Since the pioneering work of Embrechts and co-authors in 1999, copula models enjoy steadily increasing popularity in finance. Whereas copulas are well-studied in the bivariate case, the higher-dimensional case still offers several open issues and it is by far not clear how to construct copulas which sufficiently capture the characteristics of financial returns. For this reason, elliptical copulas (i.e. Gaussian and Student-t copula) still dominate both empirical and practical applications. On the other hand, several attractive construction schemes appeared in the recent literature prom sing flexible but still manageable dependence models.
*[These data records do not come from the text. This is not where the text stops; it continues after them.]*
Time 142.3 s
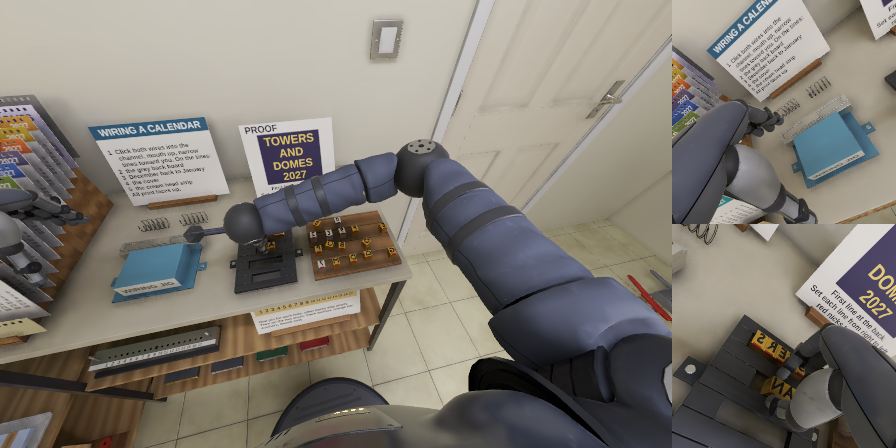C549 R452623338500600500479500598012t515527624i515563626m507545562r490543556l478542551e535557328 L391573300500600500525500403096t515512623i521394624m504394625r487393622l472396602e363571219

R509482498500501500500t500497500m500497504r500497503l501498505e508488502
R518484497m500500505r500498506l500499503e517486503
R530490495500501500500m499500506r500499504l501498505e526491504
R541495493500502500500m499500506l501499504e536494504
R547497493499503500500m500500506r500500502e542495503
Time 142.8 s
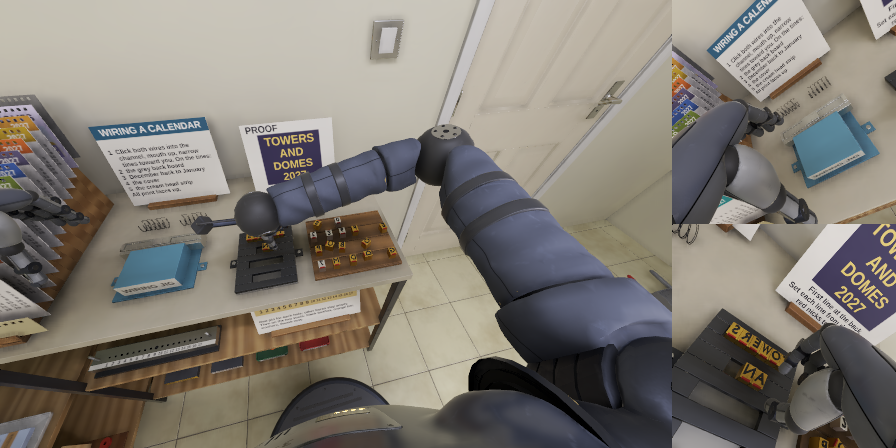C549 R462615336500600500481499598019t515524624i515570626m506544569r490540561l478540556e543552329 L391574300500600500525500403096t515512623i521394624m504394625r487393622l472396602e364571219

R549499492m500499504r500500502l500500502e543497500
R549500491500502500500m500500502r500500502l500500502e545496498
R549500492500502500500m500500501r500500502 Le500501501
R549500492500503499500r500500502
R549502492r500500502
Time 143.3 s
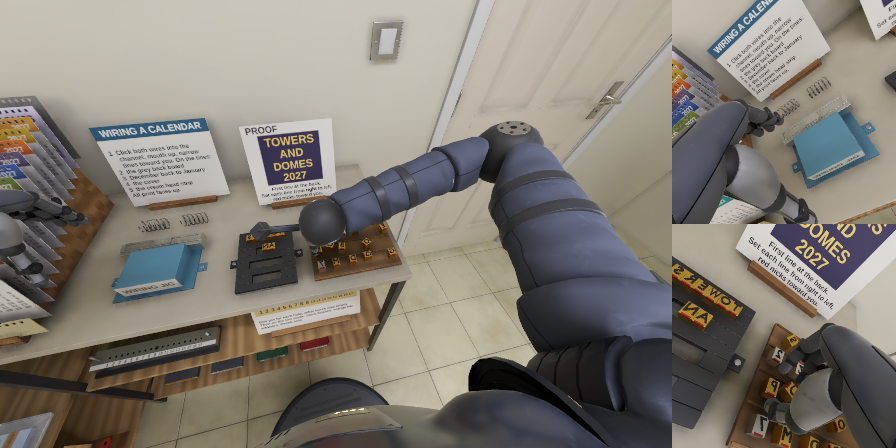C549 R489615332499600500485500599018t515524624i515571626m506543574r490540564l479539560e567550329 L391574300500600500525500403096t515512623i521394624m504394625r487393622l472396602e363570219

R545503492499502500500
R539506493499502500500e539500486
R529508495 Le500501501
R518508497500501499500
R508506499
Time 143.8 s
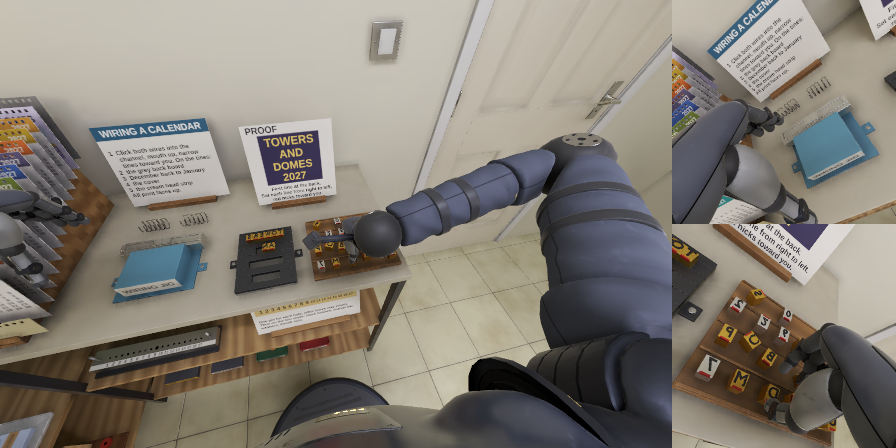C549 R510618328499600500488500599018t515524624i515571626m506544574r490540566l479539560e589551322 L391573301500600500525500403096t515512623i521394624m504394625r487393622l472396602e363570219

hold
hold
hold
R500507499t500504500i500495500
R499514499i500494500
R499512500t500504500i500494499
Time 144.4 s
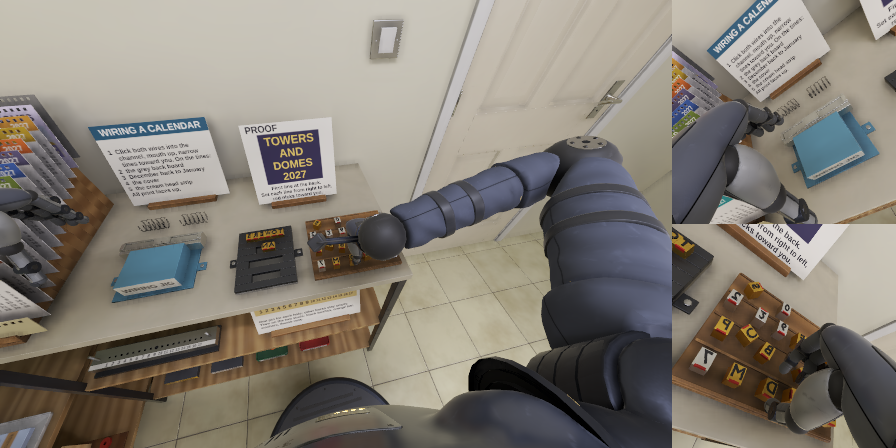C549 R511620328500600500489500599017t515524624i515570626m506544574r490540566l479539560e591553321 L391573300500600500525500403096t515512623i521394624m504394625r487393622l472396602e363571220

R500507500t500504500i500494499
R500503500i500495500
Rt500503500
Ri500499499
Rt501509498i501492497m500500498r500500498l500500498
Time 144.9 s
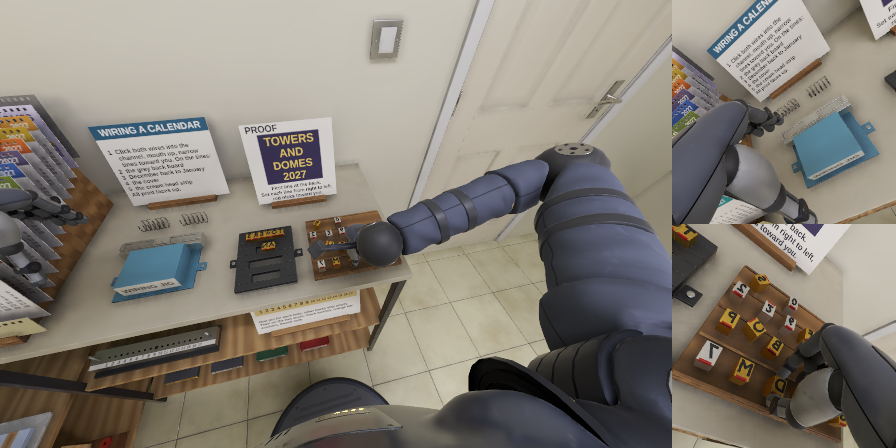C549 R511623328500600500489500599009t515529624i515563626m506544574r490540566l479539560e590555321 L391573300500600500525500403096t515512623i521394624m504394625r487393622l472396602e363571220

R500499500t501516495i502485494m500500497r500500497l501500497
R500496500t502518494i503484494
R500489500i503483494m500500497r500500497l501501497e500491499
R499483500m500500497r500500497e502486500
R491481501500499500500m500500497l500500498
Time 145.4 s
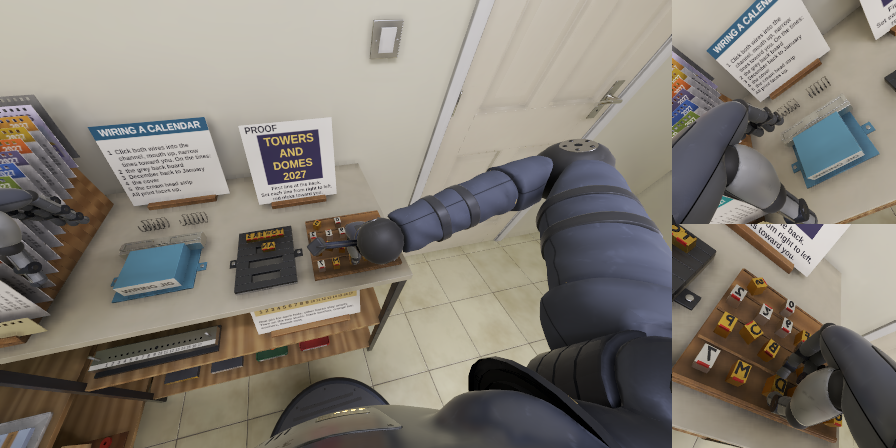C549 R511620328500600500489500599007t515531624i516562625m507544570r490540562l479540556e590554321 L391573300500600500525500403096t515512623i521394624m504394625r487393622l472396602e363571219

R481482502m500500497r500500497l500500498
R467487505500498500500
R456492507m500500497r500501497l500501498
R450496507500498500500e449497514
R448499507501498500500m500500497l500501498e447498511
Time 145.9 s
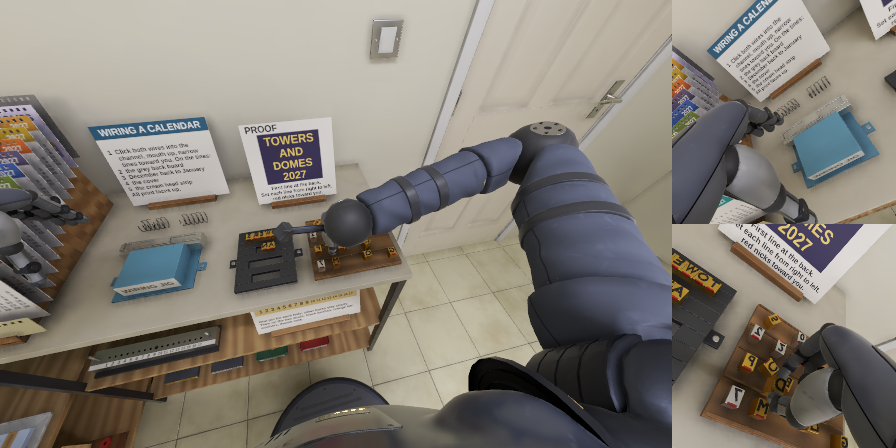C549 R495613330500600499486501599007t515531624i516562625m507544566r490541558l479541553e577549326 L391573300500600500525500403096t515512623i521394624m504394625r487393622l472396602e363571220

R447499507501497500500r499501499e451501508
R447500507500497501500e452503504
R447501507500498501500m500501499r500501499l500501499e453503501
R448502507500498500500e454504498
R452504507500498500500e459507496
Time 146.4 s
The aim of this work is to empirically investigate whether these models are really capable to outperform its benchmark, i.e. the Student-t copula (which is termed by Paul Embrechts as "desert island copula" on account of its excellent fit to financial returns) and, in addition, to compare the fit of these different copula classes among themselves.

Suggested Citation

  • Fischer, Matthias J. & Köck, Christian & Schlüter, Stephan & Weigert, Florian, 2007. "Multivariate Copula Models at Work: Outperforming the desert island copula?," Discussion Papers 79/2007, Friedrich-Alexander University Erlangen-Nuremberg, Chair of Statistics and Econometrics.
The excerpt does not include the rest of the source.